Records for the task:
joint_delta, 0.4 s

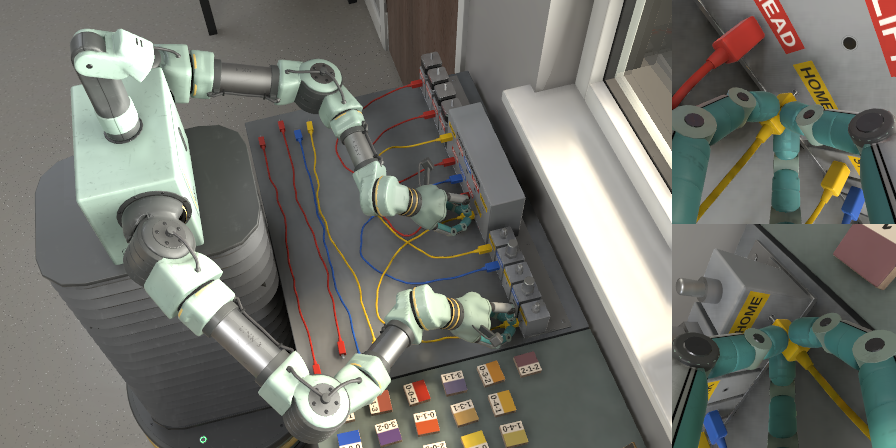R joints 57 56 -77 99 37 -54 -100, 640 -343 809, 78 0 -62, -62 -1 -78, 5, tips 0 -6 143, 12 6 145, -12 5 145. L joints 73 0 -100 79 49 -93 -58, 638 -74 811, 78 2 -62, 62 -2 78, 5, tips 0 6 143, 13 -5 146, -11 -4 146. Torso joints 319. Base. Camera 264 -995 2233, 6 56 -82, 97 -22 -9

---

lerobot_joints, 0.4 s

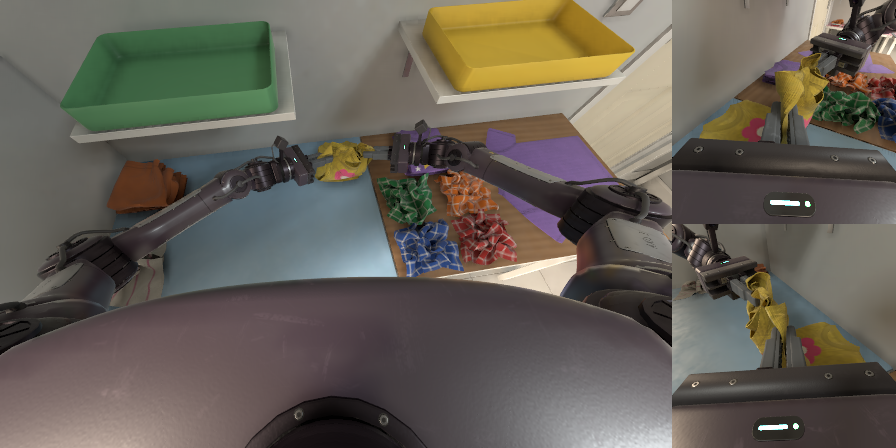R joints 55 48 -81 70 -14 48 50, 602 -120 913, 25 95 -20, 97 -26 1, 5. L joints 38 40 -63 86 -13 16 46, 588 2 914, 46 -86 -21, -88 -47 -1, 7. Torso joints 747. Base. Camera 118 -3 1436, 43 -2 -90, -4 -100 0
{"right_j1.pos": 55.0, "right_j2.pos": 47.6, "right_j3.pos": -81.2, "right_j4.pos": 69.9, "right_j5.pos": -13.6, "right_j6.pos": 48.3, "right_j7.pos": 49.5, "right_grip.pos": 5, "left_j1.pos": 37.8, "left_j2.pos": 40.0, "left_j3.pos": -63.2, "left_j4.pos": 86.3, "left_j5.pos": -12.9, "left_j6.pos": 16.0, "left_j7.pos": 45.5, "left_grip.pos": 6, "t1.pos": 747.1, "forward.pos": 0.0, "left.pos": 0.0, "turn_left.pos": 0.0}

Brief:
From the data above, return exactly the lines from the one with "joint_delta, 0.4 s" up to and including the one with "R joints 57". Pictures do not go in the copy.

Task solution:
joint_delta, 0.4 s

R joints 57 56 -77 99 37 -54 -100, 640 -343 809, 78 0 -62, -62 -1 -78, 5, tips 0 -6 143, 12 6 145, -12 5 145. L joints 73 0 -100 79 49 -93 -58, 638 -74 811, 78 2 -62, 62 -2 78, 5, tips 0 6 143, 13 -5 146, -11 -4 146. Torso joints 319. Base. Camera 264 -995 2233, 6 56 -82, 97 -22 -9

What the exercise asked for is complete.